I had a dream where my Mom killed two people (I don’t remember who they were). Now, I

know she wouldn’t normally do this

but it scares me…

I think we were on a train.

She came into my room and I instantly knew she was going to kill me next.

I said “you are going to kill me aren’t you?”

She replied, while looking sad “yes”

“But why?”

She looked up-I’d describe her face like she was depressed and she didn’t want to kill

anyone but she was driven to it- “you know why” was her reply

And I knew the reason why… I thought of all the times I had hurt her in that way… I knew- but it brought me no peace-

We moved over to a shelf in the room

She pulled out a knife

I unzipperd a pocket on a backpack that I knew held a pocket knife. (I have no clue why it was there)

We said some things after that,

I don’t remember them

Then she moved towards me while talking

I grabbed her left hand which the knife was in.

We struggled for a bit- no words were said- then I got the pocket knife out of the pocket

and the knife opened.

My mother was surprised.

I lightly cut her hand.-I can remember the cut it left

She let go of the knife

I remember someone else there, off to the side. They had just come in

I think I thought (in the dream) that she was going to try and kill that other person (and

because it was a dream I’m guessing she had another knife)

I moved toward her.

She moved away from the person and fell.

I killed her.

It wasn’t on purpose.

I think… well I don’t remember-

but I killed her.

I’m not exactly sure how that happened but I remember her looking at me and she

said “you killed me” I remember her face as she fell - It will haunt me.

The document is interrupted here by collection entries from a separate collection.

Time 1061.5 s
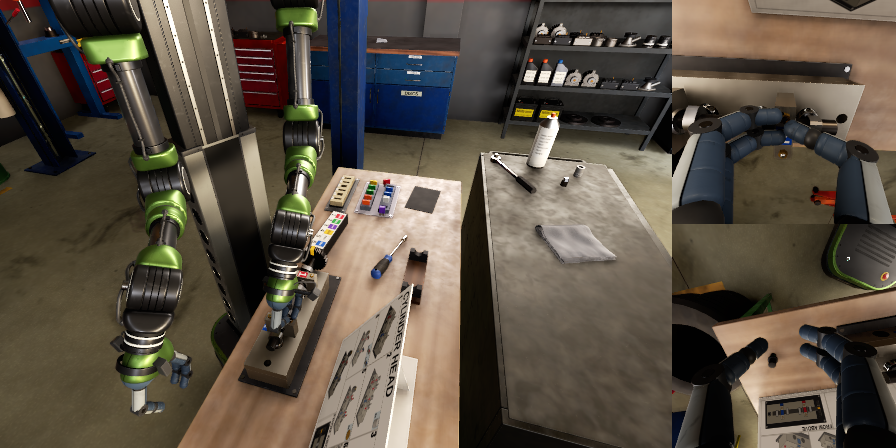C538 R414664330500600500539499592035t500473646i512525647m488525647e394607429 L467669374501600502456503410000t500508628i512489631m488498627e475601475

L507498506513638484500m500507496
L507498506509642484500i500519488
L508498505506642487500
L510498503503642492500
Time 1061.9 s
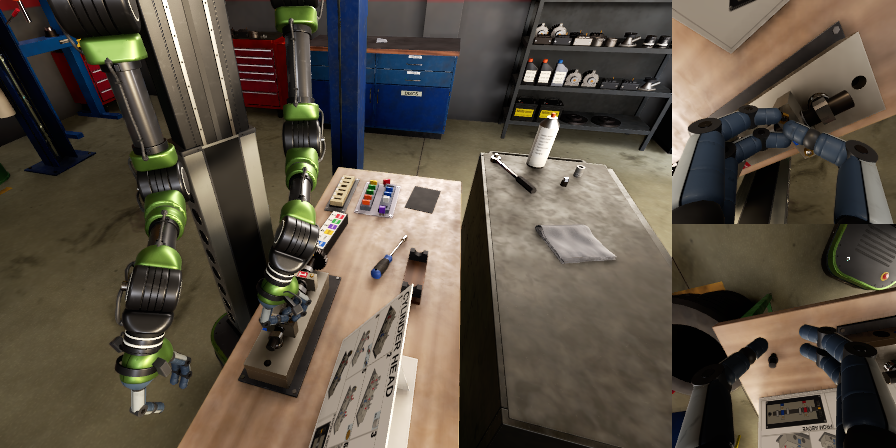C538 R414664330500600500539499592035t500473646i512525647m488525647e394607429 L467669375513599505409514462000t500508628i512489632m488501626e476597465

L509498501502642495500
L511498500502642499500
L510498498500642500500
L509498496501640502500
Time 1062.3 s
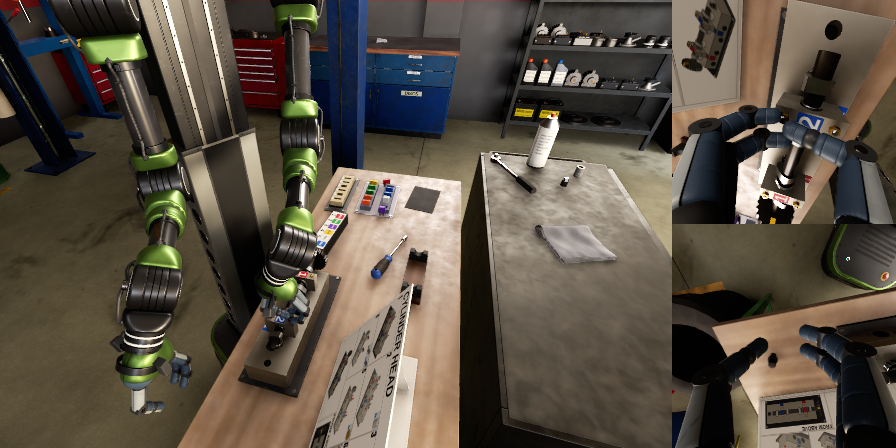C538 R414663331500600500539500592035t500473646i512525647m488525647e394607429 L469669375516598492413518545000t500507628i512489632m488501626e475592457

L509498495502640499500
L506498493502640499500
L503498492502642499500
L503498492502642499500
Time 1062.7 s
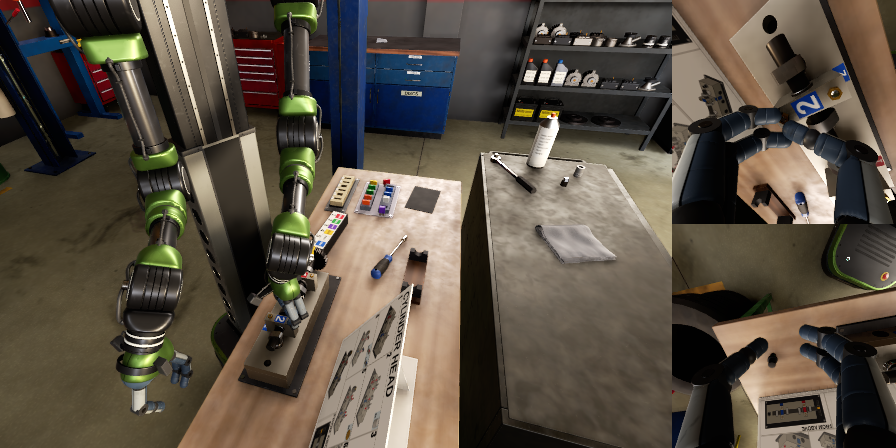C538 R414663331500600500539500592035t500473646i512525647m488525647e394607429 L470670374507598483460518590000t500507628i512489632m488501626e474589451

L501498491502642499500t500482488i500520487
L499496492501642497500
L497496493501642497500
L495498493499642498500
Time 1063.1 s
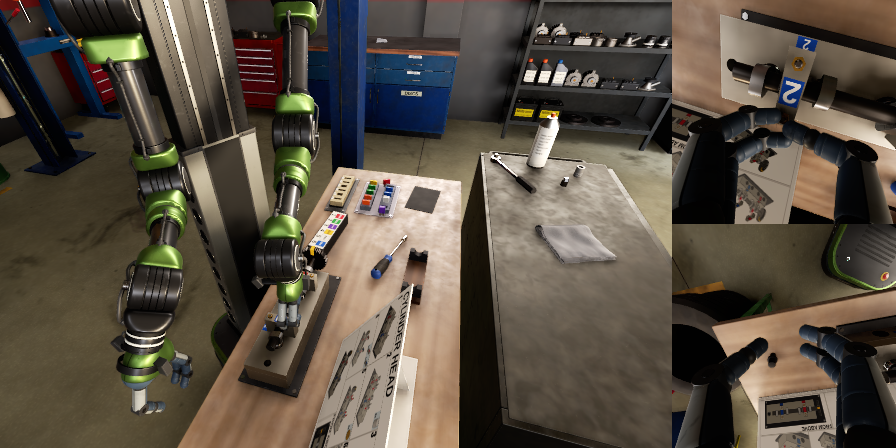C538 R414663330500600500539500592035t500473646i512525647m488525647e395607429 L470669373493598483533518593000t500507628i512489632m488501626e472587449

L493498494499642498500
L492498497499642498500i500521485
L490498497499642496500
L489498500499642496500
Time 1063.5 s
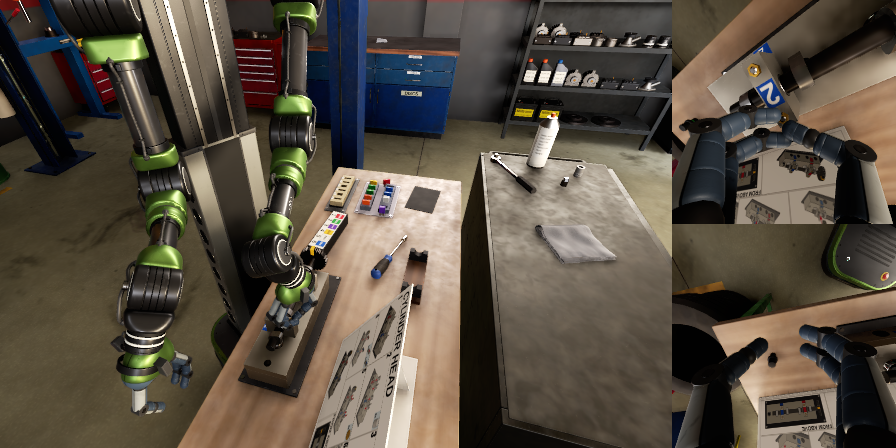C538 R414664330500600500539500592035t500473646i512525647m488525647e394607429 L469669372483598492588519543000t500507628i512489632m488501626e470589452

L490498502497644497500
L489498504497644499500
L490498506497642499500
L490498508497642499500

Now I am afraid of my mother!!! Every time I do the “reason” -every time I

mess up in that particular way and make her sad- I remember that dream.

I become more afraid of her.

I no longer want to be around my mother.

I am not going to say what the reason that she killed was.
I am not going to say that I’m not scared of her-I am- I do know I could overpower her if it came to that.
I know this is irrational- but that means nothing.
but I know this isn’t likely to go away.
I need prayer at the very least.

so please pray for me, leave HELPFUL comments, I have posted and gotten vary negative comments-so please restore my faith in online users and leave nothing unhelpful.
 
I think you should discuss your concerns and the thing you do that hurts your mother with a priest and make a confession. It might be that the dream was a manifestation of guilt that you feel over the thing you are doing. If so, absolution would certainly help. You can also pray to Our Lady. If you rationally know that your mother wouldn’t hurt you, then maybe you are more afraid of hurting her? 🤷
 
I think you should discuss your concerns and the thing you do that hurts your mother with a priest and make a confession. It might be that the dream was a manifestation of guilt that you feel over the thing you are doing. If so, absolution would certainly help. You can also pray to Our Lady. If you rationally know that your mother wouldn’t hurt you, then maybe you are more afraid of hurting her? 🤷
Well said!

And it’s always good to remember that dreams are often not a manifestation of real (or soon to be real) life situations, they are just dreams. Unconscious, random, unwilled thinking that occurs when you reach a deep stage of sleep.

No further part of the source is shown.